RecoProd- a recommender system which uses sentiment analysis techniques to provide the best products for the customers is proposed. The techniques involved in Sentiment Analysis are used to classify the reviews by the sentiment of the words into positive or negative. Using the sentiment expressed in the words, opinions on any entity can be categorized into positive or negative.
The system uses the existing product reviews and sentiment classification of the reviews is carried out. RecoProd consists of an Information Retrieval component which extracts the reviews from the e-commerce websites using the product names as queries.
Sentiment Analysis algorithms like Naive Bayes and SVM (Support Vector Machine) are used to categorize the reviews and opinion scores are assigned to the reviews. A comparative study on the accuracy of the sentiment analysis algorithms used is also carried out. Aspect based summary of opinions for each product is carried out and visually compared. The products are displayed to the user.

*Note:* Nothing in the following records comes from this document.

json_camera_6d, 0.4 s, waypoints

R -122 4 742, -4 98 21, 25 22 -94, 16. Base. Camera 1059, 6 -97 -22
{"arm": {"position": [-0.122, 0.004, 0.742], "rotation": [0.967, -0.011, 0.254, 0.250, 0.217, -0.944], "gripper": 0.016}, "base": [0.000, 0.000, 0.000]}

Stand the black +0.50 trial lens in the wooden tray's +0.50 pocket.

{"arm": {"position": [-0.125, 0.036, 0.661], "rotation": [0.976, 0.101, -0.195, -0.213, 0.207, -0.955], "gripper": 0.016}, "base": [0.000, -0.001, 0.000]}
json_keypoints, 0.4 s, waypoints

The project is developed in Python,Java and RapidMiner.
-
Python 2.7
-
Java 7
- RapidMiner 5
The dataset contains two directories - 'pos' and 'neg' . Each folder contains 1000 reviews each.
The dataset must be used to train the classifier model.
-
The Python files required to run the project are
a.IR_Component_module1.py - Information Retrieval Component. Web scraper built using Beautiful Soup. Basic Front-End built using Tkinter.

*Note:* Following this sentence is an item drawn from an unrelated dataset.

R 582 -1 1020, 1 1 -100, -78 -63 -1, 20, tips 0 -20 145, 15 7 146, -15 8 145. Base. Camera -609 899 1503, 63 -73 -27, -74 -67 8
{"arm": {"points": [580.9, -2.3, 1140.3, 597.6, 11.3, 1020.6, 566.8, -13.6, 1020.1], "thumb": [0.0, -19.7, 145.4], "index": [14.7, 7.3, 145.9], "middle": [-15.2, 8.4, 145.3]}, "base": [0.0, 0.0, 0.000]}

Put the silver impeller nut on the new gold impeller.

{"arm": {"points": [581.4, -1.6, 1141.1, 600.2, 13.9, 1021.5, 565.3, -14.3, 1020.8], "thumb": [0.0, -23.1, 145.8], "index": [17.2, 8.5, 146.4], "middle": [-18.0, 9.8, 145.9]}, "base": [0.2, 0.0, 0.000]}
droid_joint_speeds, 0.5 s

b.mod2.py - Sentiment Analysis Component with predictive model built in RapidMiner.
c.rating.py - Sentiment Rating given for each product.

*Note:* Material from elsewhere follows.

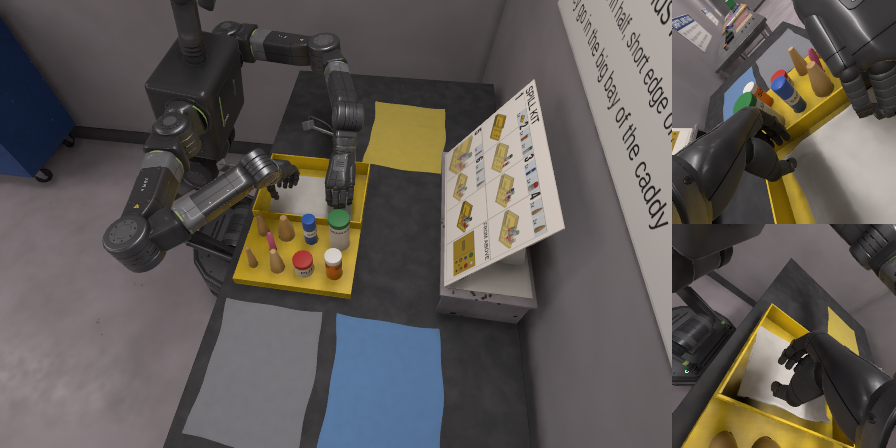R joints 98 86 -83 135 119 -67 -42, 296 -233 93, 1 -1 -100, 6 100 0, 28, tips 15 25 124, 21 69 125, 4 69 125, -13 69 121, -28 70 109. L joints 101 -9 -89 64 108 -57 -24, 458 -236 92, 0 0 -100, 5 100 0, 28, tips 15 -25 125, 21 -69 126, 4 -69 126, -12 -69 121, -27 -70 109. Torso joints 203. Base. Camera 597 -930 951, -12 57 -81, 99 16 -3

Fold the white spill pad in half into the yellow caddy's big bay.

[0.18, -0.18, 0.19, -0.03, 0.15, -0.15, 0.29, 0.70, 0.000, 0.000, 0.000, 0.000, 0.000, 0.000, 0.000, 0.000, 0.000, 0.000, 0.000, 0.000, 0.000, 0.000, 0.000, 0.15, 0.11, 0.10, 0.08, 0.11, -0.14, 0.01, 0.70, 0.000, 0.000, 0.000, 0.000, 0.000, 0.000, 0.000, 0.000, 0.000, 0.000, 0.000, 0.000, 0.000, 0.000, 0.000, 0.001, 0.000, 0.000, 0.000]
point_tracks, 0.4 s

d.module3_int.py - Aspect based Opinion Summarisation for each product.
e.plotmod3inp.py - Aspect based Opinion Visual Summarisation using matplotlib and NumPy.
f.mod4.py - Content based Recommender component using clustering based on Euclidian Distance.matplotlib used.
g.new_gui.py - Final GUI built using Tkinter.
-
The Java file required to run the project is:
a.Sample.java - Integrates the Rapidminer processes and python files.
-
Three RapidMiner processes are used. The respective XML codes are stored in testfiles are
a.linsvmmodel.txt - Training the Classifier Model b.linsvmtest.txt - Classification for Module 2 c.mod3.txt - Classification for Module 3
-
The Excelfiles and folders stored in the "Files" MUST not be deleted.
-
The RapidMiner processes must be created using the XML codes and suitable editing must be made to execute them.
-
The paths of the files created in Python must be suitably edited.
-
The project can be run by executing the Java file:Sample.java
WARNING:A fast working internet connection is required. The folders and spreadsheets created before must not be deleted.